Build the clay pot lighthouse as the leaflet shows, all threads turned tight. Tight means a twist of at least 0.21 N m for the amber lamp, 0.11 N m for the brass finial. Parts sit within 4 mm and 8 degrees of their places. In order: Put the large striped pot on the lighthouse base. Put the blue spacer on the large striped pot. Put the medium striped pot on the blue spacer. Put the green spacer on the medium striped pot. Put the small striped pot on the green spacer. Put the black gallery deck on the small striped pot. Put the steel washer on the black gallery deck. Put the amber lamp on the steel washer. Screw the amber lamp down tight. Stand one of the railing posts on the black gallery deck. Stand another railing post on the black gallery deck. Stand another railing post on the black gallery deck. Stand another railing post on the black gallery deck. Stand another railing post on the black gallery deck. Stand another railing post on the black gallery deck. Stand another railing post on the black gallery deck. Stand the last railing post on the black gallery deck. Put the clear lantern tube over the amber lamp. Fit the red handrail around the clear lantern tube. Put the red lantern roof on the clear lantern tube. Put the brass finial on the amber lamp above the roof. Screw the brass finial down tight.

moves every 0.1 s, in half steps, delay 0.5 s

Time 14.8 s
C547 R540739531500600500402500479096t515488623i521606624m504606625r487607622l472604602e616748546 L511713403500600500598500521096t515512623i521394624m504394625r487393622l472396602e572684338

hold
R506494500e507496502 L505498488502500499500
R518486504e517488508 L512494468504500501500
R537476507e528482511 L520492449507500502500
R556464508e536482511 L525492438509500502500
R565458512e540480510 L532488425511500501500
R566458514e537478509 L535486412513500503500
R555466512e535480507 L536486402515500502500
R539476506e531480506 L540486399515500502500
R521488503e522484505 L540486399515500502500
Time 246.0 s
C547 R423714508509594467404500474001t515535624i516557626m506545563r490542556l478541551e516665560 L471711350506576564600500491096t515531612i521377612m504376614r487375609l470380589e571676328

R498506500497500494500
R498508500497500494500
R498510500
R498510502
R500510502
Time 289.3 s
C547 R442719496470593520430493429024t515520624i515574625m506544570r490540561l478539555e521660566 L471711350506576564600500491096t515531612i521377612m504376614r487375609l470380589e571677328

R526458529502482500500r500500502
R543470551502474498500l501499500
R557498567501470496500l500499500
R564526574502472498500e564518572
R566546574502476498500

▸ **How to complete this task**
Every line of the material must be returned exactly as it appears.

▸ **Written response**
Build the clay pot lighthouse as the leaflet shows, all threads turned tight. Tight means a twist of at least 0.21 N m for the amber lamp, 0.11 N m for the brass finial. Parts sit within 4 mm and 8 degrees of their places. In order: Put the large striped pot on the lighthouse base. Put the blue spacer on the large striped pot. Put the medium striped pot on the blue spacer. Put the green spacer on the medium striped pot. Put the small striped pot on the green spacer. Put the black gallery deck on the small striped pot. Put the steel washer on the black gallery deck. Put the amber lamp on the steel washer. Screw the amber lamp down tight. Stand one of the railing posts on the black gallery deck. Stand another railing post on the black gallery deck. Stand another railing post on the black gallery deck. Stand another railing post on the black gallery deck. Stand another railing post on the black gallery deck. Stand another railing post on the black gallery deck. Stand another railing post on the black gallery deck. Stand the last railing post on the black gallery deck. Put the clear lantern tube over the amber lamp. Fit the red handrail around the clear lantern tube. Put the red lantern roof on the clear lantern tube. Put the brass finial on the amber lamp above the roof. Screw the brass finial down tight.

moves every 0.1 s, in half steps, delay 0.5 s

Time 14.8 s
C547 R540739531500600500402500479096t515488623i521606624m504606625r487607622l472604602e616748546 L511713403500600500598500521096t515512623i521394624m504394625r487393622l472396602e572684338

hold
R506494500e507496502 L505498488502500499500
R518486504e517488508 L512494468504500501500
R537476507e528482511 L520492449507500502500
R556464508e536482511 L525492438509500502500
R565458512e540480510 L532488425511500501500
R566458514e537478509 L535486412513500503500
R555466512e535480507 L536486402515500502500
R539476506e531480506 L540486399515500502500
R521488503e522484505 L540486399515500502500
Time 246.0 s
C547 R423714508509594467404500474001t515535624i516557626m506545563r490542556l478541551e516665560 L471711350506576564600500491096t515531612i521377612m504376614r487375609l470380589e571676328

R498506500497500494500
R498508500497500494500
R498510500
R498510502
R500510502
Time 289.3 s
C547 R442719496470593520430493429024t515520624i515574625m506544570r490540561l478539555e521660566 L471711350506576564600500491096t515531612i521377612m504376614r487375609l470380589e571677328

R526458529502482500500r500500502
R543470551502474498500l501499500
R557498567501470496500l500499500
R564526574502472498500e564518572
R566546574502476498500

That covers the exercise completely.